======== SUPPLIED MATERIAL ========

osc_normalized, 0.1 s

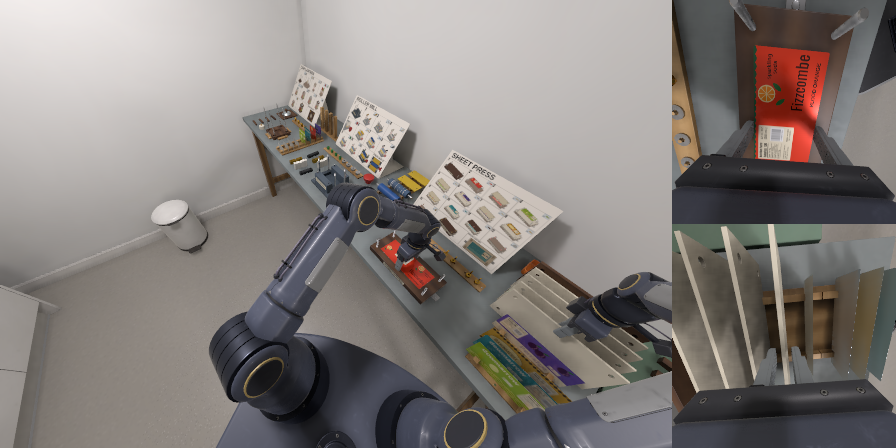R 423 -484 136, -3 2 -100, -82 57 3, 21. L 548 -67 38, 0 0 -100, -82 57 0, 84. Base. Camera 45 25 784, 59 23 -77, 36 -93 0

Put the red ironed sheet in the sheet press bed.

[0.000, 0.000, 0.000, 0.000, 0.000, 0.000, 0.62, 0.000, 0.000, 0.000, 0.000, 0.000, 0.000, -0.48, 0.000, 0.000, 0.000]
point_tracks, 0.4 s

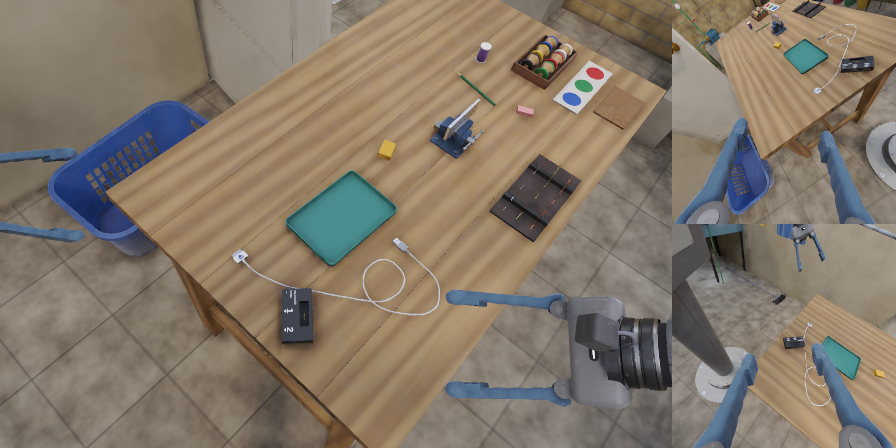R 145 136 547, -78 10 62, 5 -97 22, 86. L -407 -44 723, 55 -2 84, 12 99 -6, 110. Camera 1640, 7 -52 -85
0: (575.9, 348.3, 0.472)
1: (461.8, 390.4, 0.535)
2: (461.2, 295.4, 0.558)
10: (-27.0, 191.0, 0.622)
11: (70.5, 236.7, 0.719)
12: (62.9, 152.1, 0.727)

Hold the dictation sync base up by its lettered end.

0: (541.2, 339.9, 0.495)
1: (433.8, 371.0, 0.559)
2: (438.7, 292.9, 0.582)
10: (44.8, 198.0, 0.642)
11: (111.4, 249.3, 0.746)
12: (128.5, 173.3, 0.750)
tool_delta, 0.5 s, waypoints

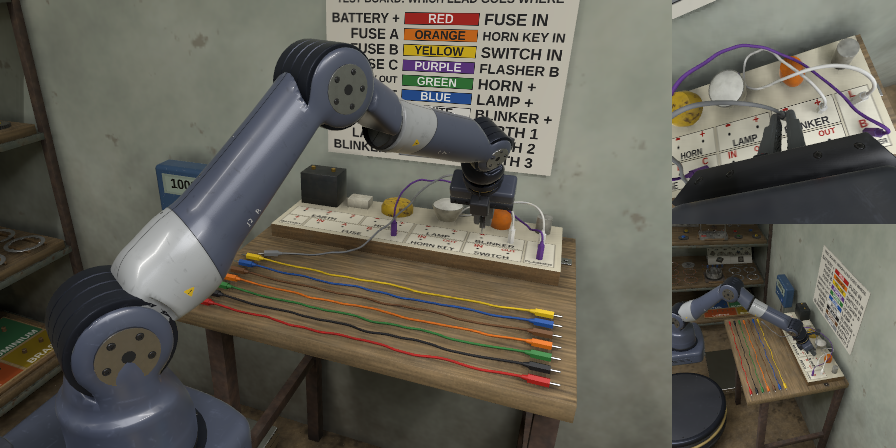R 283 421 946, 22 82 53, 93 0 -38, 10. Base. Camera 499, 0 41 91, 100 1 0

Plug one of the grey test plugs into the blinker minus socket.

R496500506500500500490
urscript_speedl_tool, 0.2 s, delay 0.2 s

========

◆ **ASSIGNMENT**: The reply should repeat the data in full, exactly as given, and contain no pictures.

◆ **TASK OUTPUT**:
osc_normalized, 0.1 s

R 423 -484 136, -3 2 -100, -82 57 3, 21. L 548 -67 38, 0 0 -100, -82 57 0, 84. Base. Camera 45 25 784, 59 23 -77, 36 -93 0

Put the red ironed sheet in the sheet press bed.

[0.000, 0.000, 0.000, 0.000, 0.000, 0.000, 0.62, 0.000, 0.000, 0.000, 0.000, 0.000, 0.000, -0.48, 0.000, 0.000, 0.000]
point_tracks, 0.4 s

R 145 136 547, -78 10 62, 5 -97 22, 86. L -407 -44 723, 55 -2 84, 12 99 -6, 110. Camera 1640, 7 -52 -85
0: (575.9, 348.3, 0.472)
1: (461.8, 390.4, 0.535)
2: (461.2, 295.4, 0.558)
10: (-27.0, 191.0, 0.622)
11: (70.5, 236.7, 0.719)
12: (62.9, 152.1, 0.727)

Hold the dictation sync base up by its lettered end.

0: (541.2, 339.9, 0.495)
1: (433.8, 371.0, 0.559)
2: (438.7, 292.9, 0.582)
10: (44.8, 198.0, 0.642)
11: (111.4, 249.3, 0.746)
12: (128.5, 173.3, 0.750)
tool_delta, 0.5 s, waypoints

R 283 421 946, 22 82 53, 93 0 -38, 10. Base. Camera 499, 0 41 91, 100 1 0

Plug one of the grey test plugs into the blinker minus socket.

R496500506500500500490
urscript_speedl_tool, 0.2 s, delay 0.2 s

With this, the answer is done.